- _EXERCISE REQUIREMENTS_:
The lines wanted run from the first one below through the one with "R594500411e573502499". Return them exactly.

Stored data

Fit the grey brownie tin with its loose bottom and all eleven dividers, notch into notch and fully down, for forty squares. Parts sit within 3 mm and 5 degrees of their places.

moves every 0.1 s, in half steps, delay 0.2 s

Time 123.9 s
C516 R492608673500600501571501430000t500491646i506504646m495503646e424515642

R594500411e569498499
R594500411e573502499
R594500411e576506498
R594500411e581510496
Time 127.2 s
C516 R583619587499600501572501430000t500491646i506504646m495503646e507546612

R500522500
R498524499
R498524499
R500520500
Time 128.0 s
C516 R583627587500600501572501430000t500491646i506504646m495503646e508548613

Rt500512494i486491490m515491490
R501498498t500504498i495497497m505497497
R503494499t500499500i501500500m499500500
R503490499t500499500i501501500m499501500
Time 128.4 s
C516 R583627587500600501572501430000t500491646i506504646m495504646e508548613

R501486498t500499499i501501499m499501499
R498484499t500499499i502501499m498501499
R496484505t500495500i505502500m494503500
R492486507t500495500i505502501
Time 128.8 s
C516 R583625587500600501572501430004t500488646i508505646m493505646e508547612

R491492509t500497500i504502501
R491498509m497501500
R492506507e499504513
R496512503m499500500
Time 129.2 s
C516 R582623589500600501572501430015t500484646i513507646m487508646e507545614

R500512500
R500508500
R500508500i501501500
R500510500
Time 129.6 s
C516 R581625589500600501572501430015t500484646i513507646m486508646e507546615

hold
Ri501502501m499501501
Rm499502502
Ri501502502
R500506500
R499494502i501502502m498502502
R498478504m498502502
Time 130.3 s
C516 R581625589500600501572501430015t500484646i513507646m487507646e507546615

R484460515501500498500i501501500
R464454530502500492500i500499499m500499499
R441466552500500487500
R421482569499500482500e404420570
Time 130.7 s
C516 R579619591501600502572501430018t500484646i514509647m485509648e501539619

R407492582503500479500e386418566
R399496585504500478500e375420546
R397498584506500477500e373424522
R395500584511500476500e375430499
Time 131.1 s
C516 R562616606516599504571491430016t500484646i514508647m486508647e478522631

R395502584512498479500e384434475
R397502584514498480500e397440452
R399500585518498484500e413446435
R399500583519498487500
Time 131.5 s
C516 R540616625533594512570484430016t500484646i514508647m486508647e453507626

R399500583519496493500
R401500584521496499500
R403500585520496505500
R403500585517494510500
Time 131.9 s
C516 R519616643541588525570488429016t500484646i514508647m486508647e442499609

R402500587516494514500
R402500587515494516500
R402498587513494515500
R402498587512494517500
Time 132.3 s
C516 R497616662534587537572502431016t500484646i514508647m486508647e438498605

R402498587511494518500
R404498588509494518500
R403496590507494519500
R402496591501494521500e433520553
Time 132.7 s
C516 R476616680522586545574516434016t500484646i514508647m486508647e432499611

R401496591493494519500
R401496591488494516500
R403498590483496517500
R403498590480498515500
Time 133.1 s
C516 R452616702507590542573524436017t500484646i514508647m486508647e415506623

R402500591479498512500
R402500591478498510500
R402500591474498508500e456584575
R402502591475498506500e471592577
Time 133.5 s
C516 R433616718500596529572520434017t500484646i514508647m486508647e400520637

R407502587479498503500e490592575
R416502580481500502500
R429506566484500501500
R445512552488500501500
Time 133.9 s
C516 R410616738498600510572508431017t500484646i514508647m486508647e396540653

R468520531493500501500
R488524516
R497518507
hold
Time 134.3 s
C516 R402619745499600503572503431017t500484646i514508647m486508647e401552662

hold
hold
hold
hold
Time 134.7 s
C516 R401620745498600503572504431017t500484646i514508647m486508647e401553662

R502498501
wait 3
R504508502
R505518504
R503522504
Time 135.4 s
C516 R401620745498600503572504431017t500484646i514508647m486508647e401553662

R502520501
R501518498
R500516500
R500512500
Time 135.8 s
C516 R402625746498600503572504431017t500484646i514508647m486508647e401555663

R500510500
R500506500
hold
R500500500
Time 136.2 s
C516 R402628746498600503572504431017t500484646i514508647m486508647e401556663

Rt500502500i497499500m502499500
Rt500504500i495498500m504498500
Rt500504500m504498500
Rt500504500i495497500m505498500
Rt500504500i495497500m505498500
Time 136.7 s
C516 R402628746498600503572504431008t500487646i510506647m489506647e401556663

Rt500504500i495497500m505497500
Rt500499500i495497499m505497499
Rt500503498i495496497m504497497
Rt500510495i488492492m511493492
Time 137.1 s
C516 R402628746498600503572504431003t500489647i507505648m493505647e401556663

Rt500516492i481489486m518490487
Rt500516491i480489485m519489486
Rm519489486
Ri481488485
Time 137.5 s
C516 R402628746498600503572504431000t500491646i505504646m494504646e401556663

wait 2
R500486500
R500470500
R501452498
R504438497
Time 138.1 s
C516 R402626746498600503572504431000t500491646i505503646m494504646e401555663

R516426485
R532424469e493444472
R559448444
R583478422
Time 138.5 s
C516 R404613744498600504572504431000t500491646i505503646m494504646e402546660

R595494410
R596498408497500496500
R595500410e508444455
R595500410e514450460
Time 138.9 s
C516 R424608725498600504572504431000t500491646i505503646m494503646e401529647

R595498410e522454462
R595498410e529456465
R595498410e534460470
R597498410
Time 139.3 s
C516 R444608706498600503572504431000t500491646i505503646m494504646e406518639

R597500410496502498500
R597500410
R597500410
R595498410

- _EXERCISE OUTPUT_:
Fit the grey brownie tin with its loose bottom and all eleven dividers, notch into notch and fully down, for forty squares. Parts sit within 3 mm and 5 degrees of their places.

moves every 0.1 s, in half steps, delay 0.2 s

Time 123.9 s
C516 R492608673500600501571501430000t500491646i506504646m495503646e424515642

R594500411e569498499
R594500411e573502499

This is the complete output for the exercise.